Pat Robertson, the one-time Republican presidential candidate and religious-right media mogul in the USA, has repeatedly tried to predict the future, with roughly the same accuracy as a dart-throwing monkey. In 1980, he predicted the start of World War III, telling his audience that the year would be full of “sorrow and bloodshed that will have no end soon, for the world is being torn apart, and my kingdom shall rise from the ruins of it.”

To be fair, when it comes to end-of-the-world hysteria, it’s not just devotees of the Rapture and the Antichrist who’ve dropped the ball, as it were. The supposedly significant date of December 21, 2012, saw a surge of excitement and dread among New Age devotees, many of whom flocked to holy sites all around the world in the hopes of surviving whatever they believed was going to happen. (My favourite story was about the mountain of Bugarac  in rural southern France: pilgrims believed that there were alien ships hiding out underneath, biding their time until Doomsday when they’d emerge and whisk people away from the planet.)

More recently, on Saturday 23rd September 2017, the world was meant to end. It didn’t.  When a certain correlation happened involving the constellations Leo and Virgo, and the alignment of several planets, all this could apparently have triggered the Rapture. People also pointed towards the Bible passage Revelation 12: 1-2 which predicts a huge astrological event; “A great sign appeared in heaven: a woman clothed with the sun, with the moon under her feet and a crown of twelve stars on her head. She was pregnant and cried out in pain as she was about to give birth.”
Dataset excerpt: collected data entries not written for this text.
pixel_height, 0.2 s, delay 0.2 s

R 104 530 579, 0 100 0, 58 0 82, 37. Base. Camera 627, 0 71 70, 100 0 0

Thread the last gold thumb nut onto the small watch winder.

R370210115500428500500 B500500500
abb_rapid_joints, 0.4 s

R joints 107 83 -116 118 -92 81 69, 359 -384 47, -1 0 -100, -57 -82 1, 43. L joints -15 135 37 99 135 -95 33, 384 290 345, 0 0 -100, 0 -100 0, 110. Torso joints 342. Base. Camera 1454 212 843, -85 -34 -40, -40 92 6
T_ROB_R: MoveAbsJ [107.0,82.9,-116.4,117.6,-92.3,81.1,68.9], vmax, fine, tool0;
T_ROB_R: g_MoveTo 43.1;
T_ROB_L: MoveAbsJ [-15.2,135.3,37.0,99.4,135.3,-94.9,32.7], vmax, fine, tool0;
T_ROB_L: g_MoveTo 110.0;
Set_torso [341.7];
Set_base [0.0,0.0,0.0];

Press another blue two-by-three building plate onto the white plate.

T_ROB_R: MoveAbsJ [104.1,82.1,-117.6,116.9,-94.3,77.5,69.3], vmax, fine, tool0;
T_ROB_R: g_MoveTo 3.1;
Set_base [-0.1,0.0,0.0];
If, like me, you’re scratching your head, the woman represents Virgo, the crown is Leo, and the feet is the moon. The final part of the puzzle is the sun, which passed through the alignment on 23 September, (allegedly) bringing with it destruction and suffering.

That obviously didn’t happen. but the man who claimed it would has now adopted a slightly different angle. Whilst the Anti Christ didn’t arrive and punish all the sinners, he says Saturday was actually the start of something much more catastrophic.

Doomsday writer David Meade told the Washington Post: “The world is not ending, but the world as we know it is ending. A major part of the world will not be the same the beginning of October.” Meade points towards the various hurricanes, earthquakes, and even the solar eclipse to justify his reasoning.

His prediction is based on a verse of the Bible and a numerical code found in the Book of Revelations, specifically the number 33. Jesus lived for 33 years. The name Elohim, which is the name of God for the Jews, is mentioned 33 times in the Bible. So Meade argues, 23rd September was exactly 33 days after the North American solar eclipse, and the day that a mysterious planet – X, also known as Nibiru – passes by Saturday, which was going to unleash a torrent of tsunamis, volcanic eruptions and earthquakes.

I hate to break it to Mr Meade, but Nasa has repeatedly denied that Nibiru exists, as astronomers would have definitely seen it by now. That’s fairly compelling logic.